MAGI2-AS3 expression exhibited marked heterogeneity across cancer types, with consistent downregulation in CRC and preferential enrichment in stromal and myeloid cell populations. Functional analyses linked MAGI2-AS3 to epithelial–mesenchymal transition, immune regulation, and cytokine signaling. While prognostic associations were context dependent across cancers, CRC demonstrated a distinct pattern: MAGI2-AS3 was consistently downregulated and showed robust diagnostic performance. Paradoxically, higher expression within tumors was associated with poorer survival outcomes and an inflamed yet immunosuppressive tumor microenvironment characterized by reduced response to immune checkpoint blockade, indicating a complex, compartment-specific role.

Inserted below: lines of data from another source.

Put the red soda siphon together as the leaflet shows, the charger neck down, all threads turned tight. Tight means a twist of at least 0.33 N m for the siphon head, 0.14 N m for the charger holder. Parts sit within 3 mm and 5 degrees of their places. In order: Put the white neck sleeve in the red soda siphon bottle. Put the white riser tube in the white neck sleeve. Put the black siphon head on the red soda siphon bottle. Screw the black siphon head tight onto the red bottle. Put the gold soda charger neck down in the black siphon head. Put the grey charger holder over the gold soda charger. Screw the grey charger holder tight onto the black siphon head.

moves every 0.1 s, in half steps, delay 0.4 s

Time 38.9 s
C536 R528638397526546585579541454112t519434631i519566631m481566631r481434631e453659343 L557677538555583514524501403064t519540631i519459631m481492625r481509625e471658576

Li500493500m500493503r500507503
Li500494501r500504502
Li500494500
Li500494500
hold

Drug sensitivity and epigenetic analyses further underscored cancer-type–specific regulatory patterns, which were experimentally validated by RT-qPCR in CRC tissues.

Conclusion

MAGI2-AS3 functions as a context-dependent regulator with strong diagnostic relevance and complex prognostic implications in colorectal cancer. Its involvement in immune modulation, therapeutic response, and tumor progression highlights its potential as a biomarker for precision oncology, warranting further mechanistic and clinical investigation.